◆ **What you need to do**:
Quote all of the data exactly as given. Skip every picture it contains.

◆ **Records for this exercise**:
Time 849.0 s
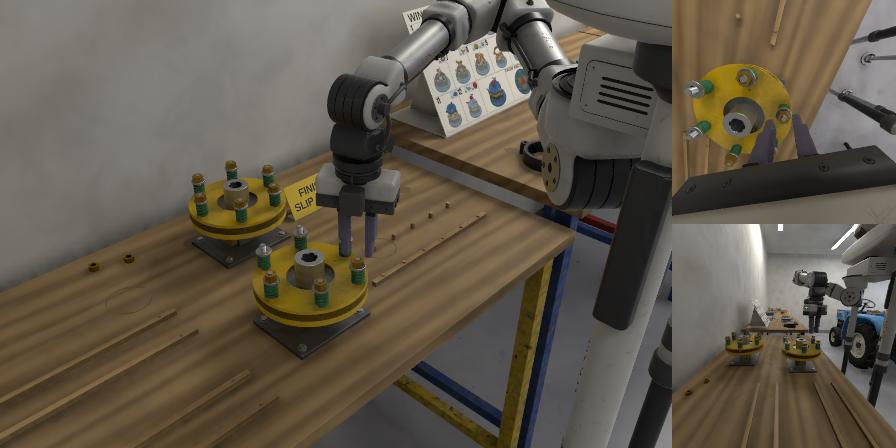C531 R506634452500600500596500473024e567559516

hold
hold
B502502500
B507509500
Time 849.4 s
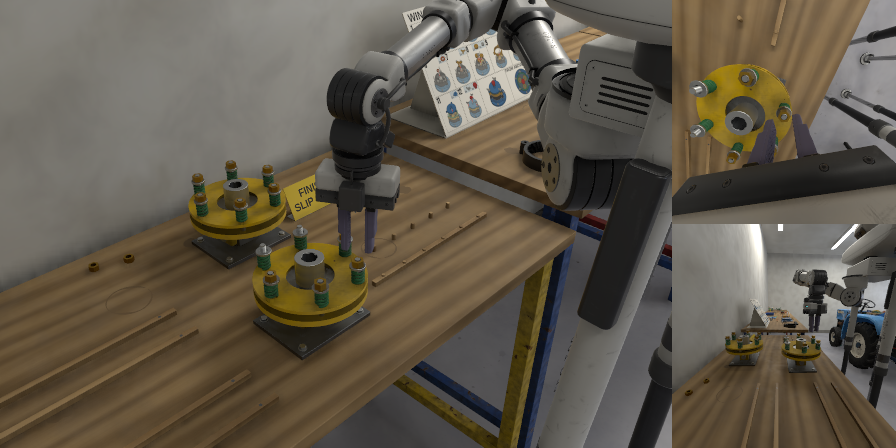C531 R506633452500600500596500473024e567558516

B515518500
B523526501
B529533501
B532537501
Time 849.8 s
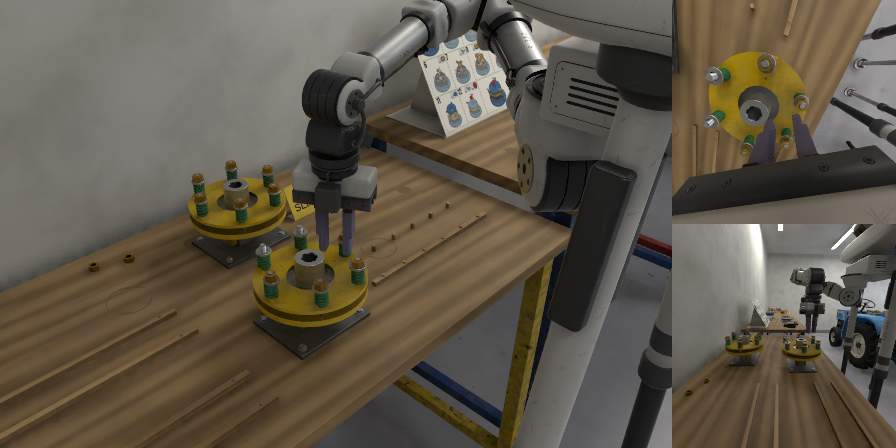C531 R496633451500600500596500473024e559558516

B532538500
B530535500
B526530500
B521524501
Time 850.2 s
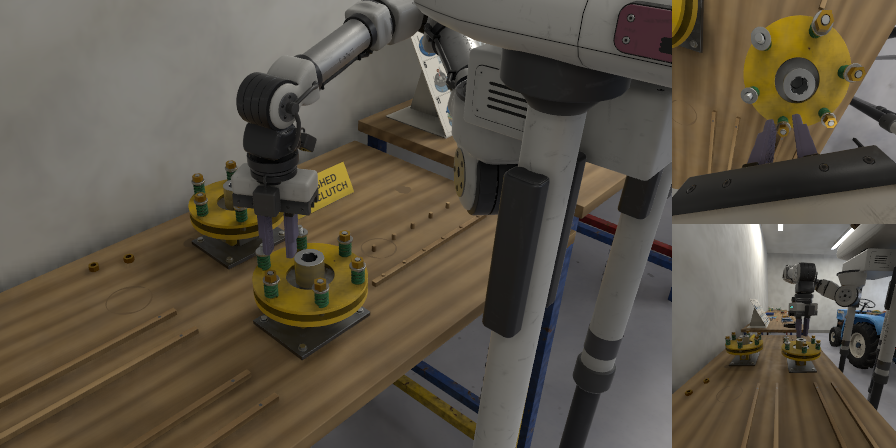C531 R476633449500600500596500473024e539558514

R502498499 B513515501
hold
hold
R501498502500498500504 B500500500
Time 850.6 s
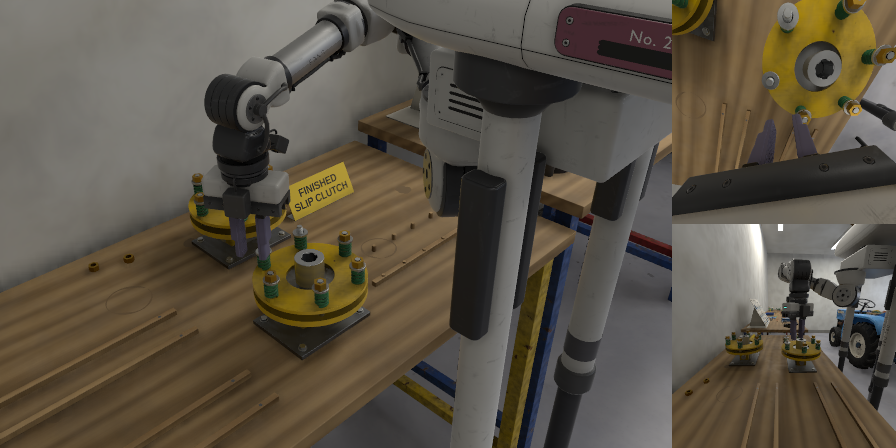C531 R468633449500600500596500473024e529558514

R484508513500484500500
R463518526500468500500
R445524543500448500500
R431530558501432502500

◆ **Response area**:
Time 849.0 s
C531 R506634452500600500596500473024e567559516

hold
hold
B502502500
B507509500
Time 849.4 s
C531 R506633452500600500596500473024e567558516

B515518500
B523526501
B529533501
B532537501
Time 849.8 s
C531 R496633451500600500596500473024e559558516

B532538500
B530535500
B526530500
B521524501
Time 850.2 s
C531 R476633449500600500596500473024e539558514

R502498499 B513515501
hold
hold
R501498502500498500504 B500500500
Time 850.6 s
C531 R468633449500600500596500473024e529558514

R484508513500484500500
R463518526500468500500
R445524543500448500500
R431530558501432502500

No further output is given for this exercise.